Il mio mago di Oz tra Gable e Charlot
di Giovanna Grassi
«Benvenuti nel regno del meraviglioso», dice il mago ciarlatano James Franco e le attrici «streghe» che lo accompagnano a Pasadena. Qui gli interpreti e gli invitati si divertono con la gigantesca riproduzione della mongolfiera coloratissima, che porta l'illusionista di un piccolo circo nel fantastico mondo di Oz ...
Era il 1939 quando Judy Garland conquistò Hollywood con l'avventura della ragazzina orfana improvvisamente catapultata in luoghi fantastici.
Oggi il regista Sam Raimi riprende la storia ispirata dal romanzo di L. Frank Baum e ne fa un prequel targato Disney (a marzo anche in Italia). Puntato proprio sulla figura di Oscar Diggs, colui che sarà il potente Oz, James Franco ride: «Il mio ciarlatano cerca di fuggire da un creditore e sale sulla mongolfiera travolta da un tornado…
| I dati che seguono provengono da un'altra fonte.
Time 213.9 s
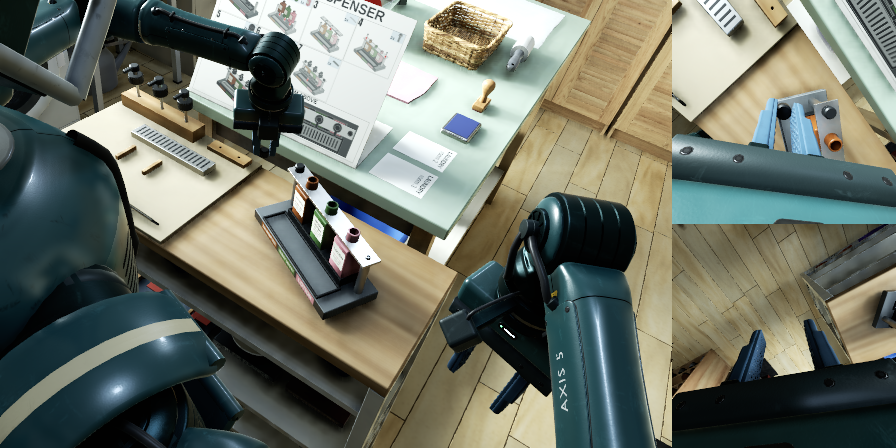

Così arriva nel regno di Oz, pensa di aver trovato fortuna e potere perché gli offrono anche di diventare il Re di quell'incantato contado. Qui da sempre si attende per una misteriosa profezia l'arrivo dì un leader. Ma il percorso di Oscar per trasformarsi nel grande e potente Oz sarà accidentato». Ecco dunque una serie di incontri che faranno conoscere a tutti l'adorabile fanciullina, Joey King, che impersona una creatura dal volto di porcellana e diventa compagna di viaggio del mago, e Zach Braff (l'ex assistente di Oscar nel circo) che si trasforma in Finley the Monkey anche lui servitore fedelissimo e compare di spericolate avventure (nonché futuro amico di tutti i ragazzini del mondo).
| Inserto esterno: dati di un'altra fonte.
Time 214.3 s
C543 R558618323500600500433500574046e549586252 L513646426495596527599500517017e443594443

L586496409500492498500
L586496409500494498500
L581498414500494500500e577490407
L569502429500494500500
Considera il protagonista: “Se dovessi definire il lavoro di tutti noi direi che è come il film, ricco di passione e immaginazione, innocenza e illusioni. Ogni attore è andato alla ricerca delle qualità e dei difetti del suo personaggio: Oz è un seduttore, ma anche un ragazzo. Interpretandolo ho pensato sia a Charlie Chaplin che a Clark Gable. E sono andato persino a Las Vegas a lezioni di magia dall'illusionista Lance Burton, premiatissimo come maestro dell'Academy of Magical Arts.
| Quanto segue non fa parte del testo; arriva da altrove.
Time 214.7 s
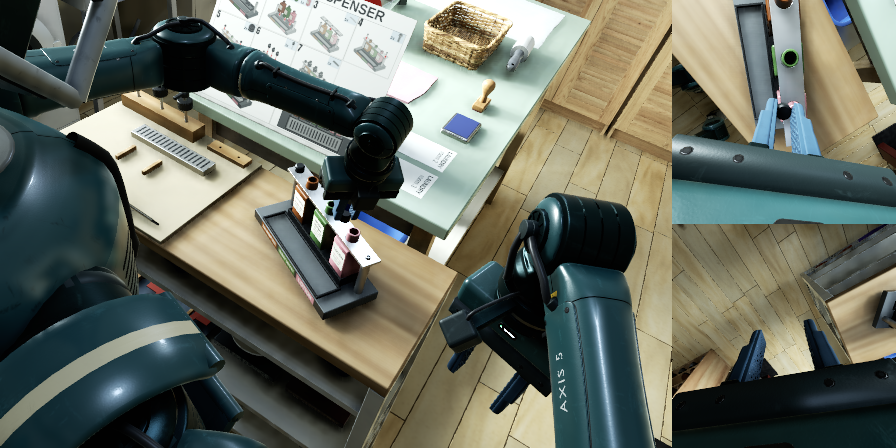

È una grande famiglia, in fondo - osserva ancora Franco - quella che si crea nel regno di Oz tra i Munchkins, il popolo della contrada, che sa anche cantare e danzare e che confeziona per vivere strani e multicolori abiti per tutti. Abbiamo lavorato dietro le quinte con artisti del make-up, dei costumi, delle scenografie, della fotografia, del 3D, tutti premiati dagli Oscar, come con il grande compositore della colonna sonora Danny Elfman»
Mentre la mongolfiera (vera) ondeggia nel vento sulle case di Pasadena il regista Sam Raimi dice: «Ho diretto anche supereroi come Spiderman, ma è nel mio cuore e nei miei valori il mago di Oz di questo prequel. Il protagonista è un uomo qualsiasi che delle proprie illusioni, prima vendute agli altri con inganni, fa tesoro. Le trasforma così in magie della realtà. È ciò di cui abbiamo bisogno in tempi difficili e anche disastrosi per tutti, adulti e bambini. Oz è universo e io credo davvero che possa insegnare, senza pedanteria, ma con fantasia, a diventare davvero migliori». Raimi spiega ancora: «Un film come questo era il mio sogno da sempre e, presentandoci i buoni e i cattivi, suggerisce a tutti un viaggio per crescere a ogni età, andando per zone sconosciute con arti magiche, un pizzico di stregoneria e molta speranza a braccetto con il potere della fantasia».
A Pasadena - mentre nei giardini dell'antico Huntington Hotel risuona ovunque la voce di Mariah Carey che canta il leit-motiv «Almost Home» - fa gli onori di casa anche il potente produttore Joe Roth, che al suo attivo tra tanti titoli ha anche Alice nel paese delle meraviglie. Nel 2010, Roth propose alla Disney di adattare sul grande schermo una nuova storia basata su Oz. La sfida comincia ora nelle sale.